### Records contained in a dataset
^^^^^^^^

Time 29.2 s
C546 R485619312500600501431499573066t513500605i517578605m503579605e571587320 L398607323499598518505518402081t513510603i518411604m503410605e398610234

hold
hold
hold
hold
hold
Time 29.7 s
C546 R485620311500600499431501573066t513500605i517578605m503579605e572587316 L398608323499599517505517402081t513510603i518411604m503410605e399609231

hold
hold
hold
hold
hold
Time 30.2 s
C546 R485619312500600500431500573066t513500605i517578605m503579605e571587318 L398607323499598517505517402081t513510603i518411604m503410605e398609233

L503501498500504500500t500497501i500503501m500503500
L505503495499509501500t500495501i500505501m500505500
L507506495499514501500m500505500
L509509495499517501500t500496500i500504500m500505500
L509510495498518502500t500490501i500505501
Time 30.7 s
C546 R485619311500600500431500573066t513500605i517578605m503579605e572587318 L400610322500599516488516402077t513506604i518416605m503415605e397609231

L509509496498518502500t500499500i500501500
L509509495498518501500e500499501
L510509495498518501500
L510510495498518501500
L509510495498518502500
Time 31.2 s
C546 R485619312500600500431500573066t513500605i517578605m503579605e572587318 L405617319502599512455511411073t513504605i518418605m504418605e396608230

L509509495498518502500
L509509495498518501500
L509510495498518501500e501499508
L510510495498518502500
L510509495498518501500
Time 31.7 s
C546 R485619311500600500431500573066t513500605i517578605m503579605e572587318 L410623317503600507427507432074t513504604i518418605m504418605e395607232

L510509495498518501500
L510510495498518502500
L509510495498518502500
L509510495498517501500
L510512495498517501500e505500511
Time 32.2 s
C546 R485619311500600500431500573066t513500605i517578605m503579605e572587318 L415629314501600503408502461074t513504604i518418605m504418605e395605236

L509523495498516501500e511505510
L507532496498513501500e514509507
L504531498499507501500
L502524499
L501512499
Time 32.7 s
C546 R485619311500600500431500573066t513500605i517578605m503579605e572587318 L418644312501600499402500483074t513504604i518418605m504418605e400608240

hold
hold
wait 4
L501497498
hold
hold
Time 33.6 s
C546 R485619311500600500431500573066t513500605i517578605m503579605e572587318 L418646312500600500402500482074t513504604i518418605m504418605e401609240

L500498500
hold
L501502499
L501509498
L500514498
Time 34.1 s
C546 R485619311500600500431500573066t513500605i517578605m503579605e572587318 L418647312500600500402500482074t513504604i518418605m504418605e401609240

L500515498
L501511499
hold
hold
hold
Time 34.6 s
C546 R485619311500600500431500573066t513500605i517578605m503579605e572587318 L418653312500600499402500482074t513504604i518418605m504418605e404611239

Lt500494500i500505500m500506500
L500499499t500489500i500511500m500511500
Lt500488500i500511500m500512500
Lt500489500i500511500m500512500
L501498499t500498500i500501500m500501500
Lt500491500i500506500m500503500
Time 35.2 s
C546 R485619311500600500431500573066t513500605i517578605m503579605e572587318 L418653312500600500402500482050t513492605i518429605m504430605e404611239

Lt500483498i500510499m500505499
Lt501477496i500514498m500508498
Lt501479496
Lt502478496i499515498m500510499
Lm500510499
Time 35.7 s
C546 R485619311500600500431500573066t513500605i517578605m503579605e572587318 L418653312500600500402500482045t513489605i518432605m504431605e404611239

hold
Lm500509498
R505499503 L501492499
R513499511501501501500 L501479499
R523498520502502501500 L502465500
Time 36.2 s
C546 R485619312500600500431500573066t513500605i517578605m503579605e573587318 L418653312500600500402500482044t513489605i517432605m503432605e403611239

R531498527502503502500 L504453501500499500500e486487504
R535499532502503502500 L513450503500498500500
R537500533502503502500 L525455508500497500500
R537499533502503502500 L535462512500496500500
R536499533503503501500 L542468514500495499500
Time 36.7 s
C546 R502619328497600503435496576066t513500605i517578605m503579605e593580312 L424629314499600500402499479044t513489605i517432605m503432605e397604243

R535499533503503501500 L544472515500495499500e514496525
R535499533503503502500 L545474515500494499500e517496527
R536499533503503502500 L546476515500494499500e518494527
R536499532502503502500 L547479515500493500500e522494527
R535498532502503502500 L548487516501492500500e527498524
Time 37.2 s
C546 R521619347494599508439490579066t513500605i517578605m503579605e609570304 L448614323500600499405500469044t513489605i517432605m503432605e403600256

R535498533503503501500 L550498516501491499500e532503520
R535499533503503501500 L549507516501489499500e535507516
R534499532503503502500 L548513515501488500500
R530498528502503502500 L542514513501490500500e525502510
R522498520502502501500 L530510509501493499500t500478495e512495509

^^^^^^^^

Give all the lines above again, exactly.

Time 29.2 s
C546 R485619312500600501431499573066t513500605i517578605m503579605e571587320 L398607323499598518505518402081t513510603i518411604m503410605e398610234

hold
hold
hold
hold
hold
Time 29.7 s
C546 R485620311500600499431501573066t513500605i517578605m503579605e572587316 L398608323499599517505517402081t513510603i518411604m503410605e399609231

hold
hold
hold
hold
hold
Time 30.2 s
C546 R485619312500600500431500573066t513500605i517578605m503579605e571587318 L398607323499598517505517402081t513510603i518411604m503410605e398609233

L503501498500504500500t500497501i500503501m500503500
L505503495499509501500t500495501i500505501m500505500
L507506495499514501500m500505500
L509509495499517501500t500496500i500504500m500505500
L509510495498518502500t500490501i500505501
Time 30.7 s
C546 R485619311500600500431500573066t513500605i517578605m503579605e572587318 L400610322500599516488516402077t513506604i518416605m503415605e397609231

L509509496498518502500t500499500i500501500
L509509495498518501500e500499501
L510509495498518501500
L510510495498518501500
L509510495498518502500
Time 31.2 s
C546 R485619312500600500431500573066t513500605i517578605m503579605e572587318 L405617319502599512455511411073t513504605i518418605m504418605e396608230

L509509495498518502500
L509509495498518501500
L509510495498518501500e501499508
L510510495498518502500
L510509495498518501500
Time 31.7 s
C546 R485619311500600500431500573066t513500605i517578605m503579605e572587318 L410623317503600507427507432074t513504604i518418605m504418605e395607232

L510509495498518501500
L510510495498518502500
L509510495498518502500
L509510495498517501500
L510512495498517501500e505500511
Time 32.2 s
C546 R485619311500600500431500573066t513500605i517578605m503579605e572587318 L415629314501600503408502461074t513504604i518418605m504418605e395605236

L509523495498516501500e511505510
L507532496498513501500e514509507
L504531498499507501500
L502524499
L501512499
Time 32.7 s
C546 R485619311500600500431500573066t513500605i517578605m503579605e572587318 L418644312501600499402500483074t513504604i518418605m504418605e400608240

hold
hold
wait 4
L501497498
hold
hold
Time 33.6 s
C546 R485619311500600500431500573066t513500605i517578605m503579605e572587318 L418646312500600500402500482074t513504604i518418605m504418605e401609240

L500498500
hold
L501502499
L501509498
L500514498
Time 34.1 s
C546 R485619311500600500431500573066t513500605i517578605m503579605e572587318 L418647312500600500402500482074t513504604i518418605m504418605e401609240

L500515498
L501511499
hold
hold
hold
Time 34.6 s
C546 R485619311500600500431500573066t513500605i517578605m503579605e572587318 L418653312500600499402500482074t513504604i518418605m504418605e404611239

Lt500494500i500505500m500506500
L500499499t500489500i500511500m500511500
Lt500488500i500511500m500512500
Lt500489500i500511500m500512500
L501498499t500498500i500501500m500501500
Lt500491500i500506500m500503500
Time 35.2 s
C546 R485619311500600500431500573066t513500605i517578605m503579605e572587318 L418653312500600500402500482050t513492605i518429605m504430605e404611239

Lt500483498i500510499m500505499
Lt501477496i500514498m500508498
Lt501479496
Lt502478496i499515498m500510499
Lm500510499
Time 35.7 s
C546 R485619311500600500431500573066t513500605i517578605m503579605e572587318 L418653312500600500402500482045t513489605i518432605m504431605e404611239

hold
Lm500509498
R505499503 L501492499
R513499511501501501500 L501479499
R523498520502502501500 L502465500
Time 36.2 s
C546 R485619312500600500431500573066t513500605i517578605m503579605e573587318 L418653312500600500402500482044t513489605i517432605m503432605e403611239

R531498527502503502500 L504453501500499500500e486487504
R535499532502503502500 L513450503500498500500
R537500533502503502500 L525455508500497500500
R537499533502503502500 L535462512500496500500
R536499533503503501500 L542468514500495499500
Time 36.7 s
C546 R502619328497600503435496576066t513500605i517578605m503579605e593580312 L424629314499600500402499479044t513489605i517432605m503432605e397604243

R535499533503503501500 L544472515500495499500e514496525
R535499533503503502500 L545474515500494499500e517496527
R536499533503503502500 L546476515500494499500e518494527
R536499532502503502500 L547479515500493500500e522494527
R535498532502503502500 L548487516501492500500e527498524
Time 37.2 s
C546 R521619347494599508439490579066t513500605i517578605m503579605e609570304 L448614323500600499405500469044t513489605i517432605m503432605e403600256

R535498533503503501500 L550498516501491499500e532503520
R535499533503503501500 L549507516501489499500e535507516
R534499532503503502500 L548513515501488500500
R530498528502503502500 L542514513501490500500e525502510
R522498520502502501500 L530510509501493499500t500478495e512495509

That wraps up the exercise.